Re: PG Schema to be used as log and monitoring store

От
John R Pierce
Дата:
On 12/9/2017 5:46 PM, Stefan Keller wrote:
> Below I re-modeled it to a relational schema as you suggested and also
> tried to utilize the INHERITS feature.
> Does that look better?


I believe I would use boolean, not bit.


-- 
john r pierce, recycling bits in santa cruz



Re: PG Schema to be used as log and monitoring store

От
Thomas Kellerer
Дата:
> I actually made some tests on my own (using generate_series) and did
> not find any disk space or performance issues yet.
> I've also found this paper from 2012 about "Sensor Data Storage
> Performance: SQL or NoSQL, Physical or Virtual"  [2] which confirms my
> observations.
> 
> Now, you have to know that there are about 100 attributes for the
> machines/tables - not only 40 - so I initially thought, it's easier to
> setup the schema using bit(50) and float8[50].

Did you try to use a (single) hstore or jsonb column instead where the attribute name is the key?

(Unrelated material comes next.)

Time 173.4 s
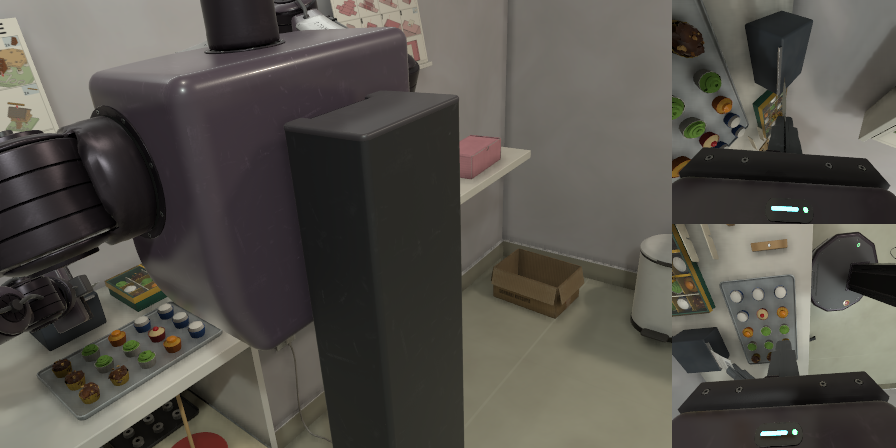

You'd lose some type safety, but those data types can be compressed, so that might be worth the trade off

Thomas




Re: PG Schema to be used as log and monitoring store

От
Stefan Keller
Дата:
Hi,

2017-12-10 2:53 GMT+01:00 John R Pierce <pierce@hogranch.com>:
> I believe I would use boolean, not bit.

Agreed.

2017-12-10 10:01 GMT+01:00 Thomas Kellerer <spam_eater@gmx.net>:
> Did you try to use a (single) hstore or jsonb column instead where the
> attribute name is the key?

Thought about that and I'm using hstore extensively with OpenStreetMap
data in my PostGIS Terminal.

But it "hurts" really with key-values of type text (with numeric
optimization)...

1. to see boolean values stored in text values
2. to see tables m1 and m2 which have a relatively unchanging schema
(since sensors are HW)
3. and knowing that and m1 and m2 have a large common set of sensors
(i.e. common set of attributes).

:Stefan


2017-12-10 10:01 GMT+01:00 Thomas Kellerer <spam_eater@gmx.net>:
>> I actually made some tests on my own (using generate_series) and did
>> not find any disk space or performance issues yet.
>> I've also found this paper from 2012 about "Sensor Data Storage
>> Performance: SQL or NoSQL, Physical or Virtual"  [2] which confirms my
>> observations.
>>
>> Now, you have to know that there are about 100 attributes for the
>> machines/tables - not only 40 - so I initially thought, it's easier to
>> setup the schema using bit(50) and float8[50].
>
>
> Did you try to use a (single) hstore or jsonb column instead where the
> attribute name is the key?
>
> You'd lose some type safety, but those data types can be compressed, so that
> might be worth the trade off
>
> Thomas
>
>
>